DISCORSO: 2145
L'UMILIAZIONE DI CRISTO

Filippesi 2:5 . Sia in te questa mente che era anche in Cristo Gesù: il quale, essendo nella forma di Dio, non credeva che fosse un furto essere uguale a Dio; ma si fece senza reputazione e prese su di sé la forma di un servo, e fu fatto a somiglianza degli uomini: ed essendo trovato in forma di uomo, si umiliò e divenne obbediente fino alla morte, anche alla morte di croce .

[Nota: questo argomento potrebbe essere trattato così:–1. Ciò che il Signore Gesù Cristo ha fatto per noi. 2. Cosa si aspetta che facciamo per lui; cioè avere verso gli altri la stessa mente che ha avuto verso di noi e manifestarla, per quanto è possibile, allo stesso modo; non contabilizzando troppo da fare o soffrire per la salvezza degli uomini.] UNA delle caratteristiche più forti della nostra natura caduta è l'egoismo.

L'unico desiderio di un uomo non rigenerato è gratificare se stesso. Anche quelle azioni in cui sembra avere il massimo rispetto per Dio o per i suoi simili, se esaminate attentamente e pesate nella bilancia del santuario, si scopriranno che hanno il sé per il loro principio e il sé per il loro fine. Essendo questa disposizione così profondamente radicata nel cuore, non possiamo non aspettarci che operi in una certa misura, anche dopo che se ne è scorto il male e dopo che il suo dominio consentito è cessato.

Senza dubbio c'erano molti pii cristiani nella Chiesa romana, oltre a Timoteo: eppure san Paolo si lamentava che tutti loro, tranne lui, erano in qualche misura sotto l'influenza di uno spirito egoistico, e «cercavano le proprie cose piuttosto che il cose di Gesù Cristo”. Contro questo dunque ammonì affettuosamente i Filippesi; implorandoli, con tutta la premura, di «compiere la sua gioia», nell'«essere tutti concordi e di una sola mente»; esortandoli a “stimare gli altri meglio di se stessi”; e «non guardare ciascuno alle sue cose, ma anche alle cose degli altri.

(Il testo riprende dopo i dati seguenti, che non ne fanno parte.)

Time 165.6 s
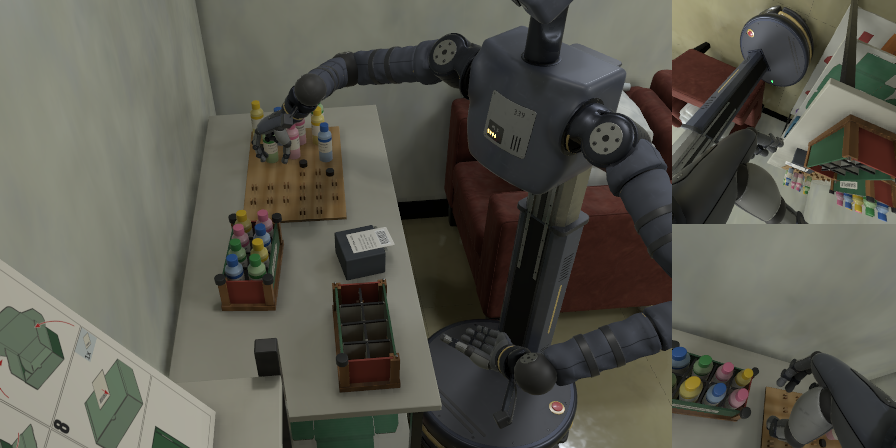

Per dare maggior peso ed efficacia alle sue esortazioni, ha poi ricordato loro la condotta di Cristo verso di loro, e l'ha raccomandata come modello migliore per la loro condotta reciproca: «Sia in voi la stessa mente che era anche in Cristo Gesù”.

Le parole dell'Apostolo ci portano a considerare l'umiliazione di Cristo in una duplice prospettiva: come un fatto da credere e come un modello da imitare .

I. Consideriamolo come un fatto da credere -

I due passi principali dell'umiliazione di Cristo furono, la sua incarnazione e la sua morte :

Prima della sua incarnazione , esisteva in uno stato di inconcepibile gloria e beatitudine. Egli «aveva una gloria presso il Padre prima che i mondi fossero fatti». Egli «era nel seno del Padre» da tutta l'eternità. Egli era «lo splendore della gloria del Padre suo e l'espressa immagine della sua persona». Fu in lui e per mezzo di lui che Dio, in varie occasioni, apparve agli uomini; ed è per questo che l'Apostolo lo chiama "l'immagine del Dio invisibile"; non solo perché somigliava in modo peculiare alla Divinità, ma soprattutto perché la divinità, che non fu mai vista nella persona del Padre, fu vista da molti nella persona di Cristo.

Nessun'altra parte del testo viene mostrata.